Le président Mattarella entamera dès mercredi des consultations avec les chefs de partis, a indiqué son bureau dans une déclaration.

Si M. Mattarella pense que M. Conte peut obtenir le soutien nécessaire pour mettre en place une nouvelle administration, le président lui donnera probablement quelques jours pour essayer de finaliser un accord et d’établir une nouvelle équipe ministérielle.

Jusqu'à présent, les principaux partis de la coalition, le Mouvement 5 étoiles et le Parti démocratique (PD) de centre-gauche, ont soutenu les efforts de M. Conte pour rester au pouvoir.

Des élections anticipées ?

Cependant, si M. Conte ne peut pas trouver de nouveaux alliés, le président Mattarella devra trouver un autre candidat capable de former une coalition viable.

Si cette option échoue, le président devra convoquer des élections deux ans avant la date prévue.

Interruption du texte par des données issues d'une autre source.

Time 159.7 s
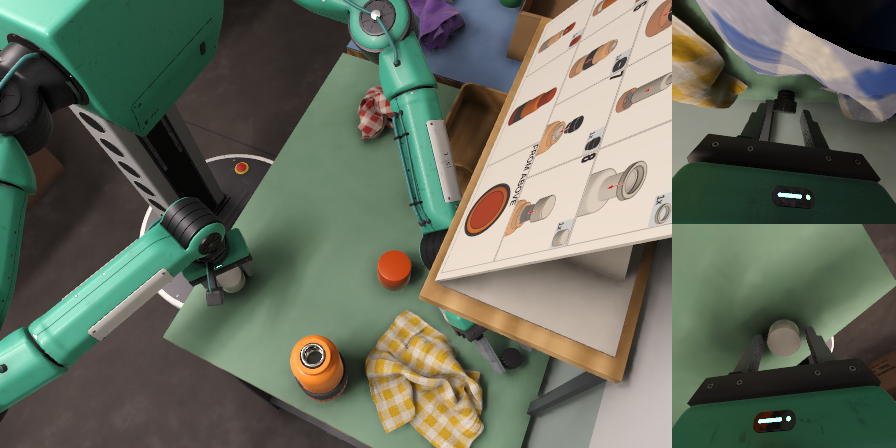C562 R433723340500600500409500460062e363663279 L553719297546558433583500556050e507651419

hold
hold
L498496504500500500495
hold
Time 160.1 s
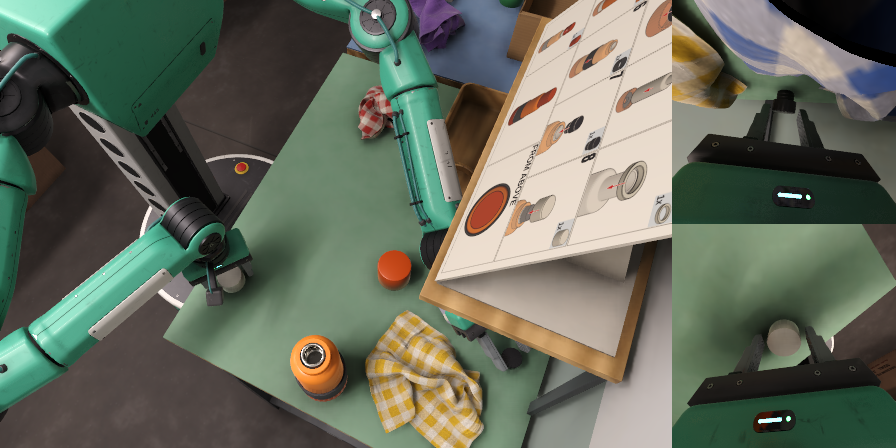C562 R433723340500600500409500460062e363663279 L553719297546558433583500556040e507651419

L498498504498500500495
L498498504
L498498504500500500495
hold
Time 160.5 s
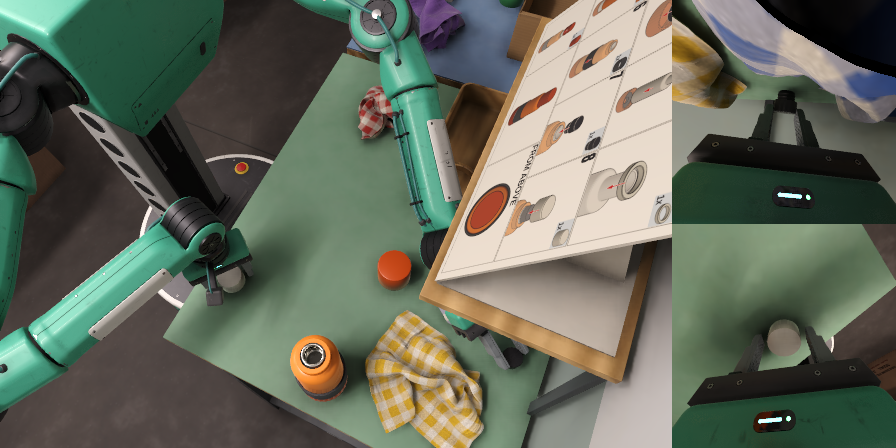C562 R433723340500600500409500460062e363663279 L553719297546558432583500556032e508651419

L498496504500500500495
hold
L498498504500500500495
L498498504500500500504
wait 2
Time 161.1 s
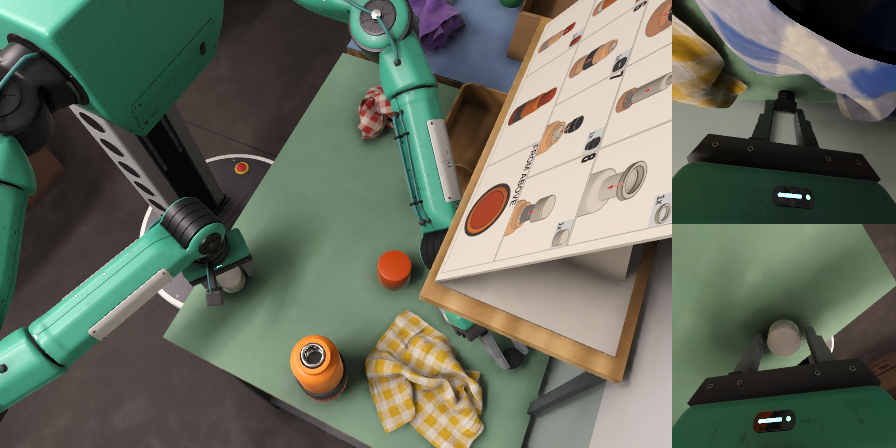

Les analystes politiques pensent que c'est le scénario le moins probable.

La crise du coronavirus en Italie a déclenché la pire récession depuis la Seconde Guerre mondiale et le gouvernement s'efforce de mettre au point un plan sur la meilleure façon de dépenser quelque 200 milliards d'euros (240 milliards de dollars) de fonds de l'Union européenne pour aider l'économie à se redresser.

M. Renzi a accusé M. Conte de manquer de vision stratégique, affirmant qu'il risquait de gaspiller la manne sans précédent de l'UE.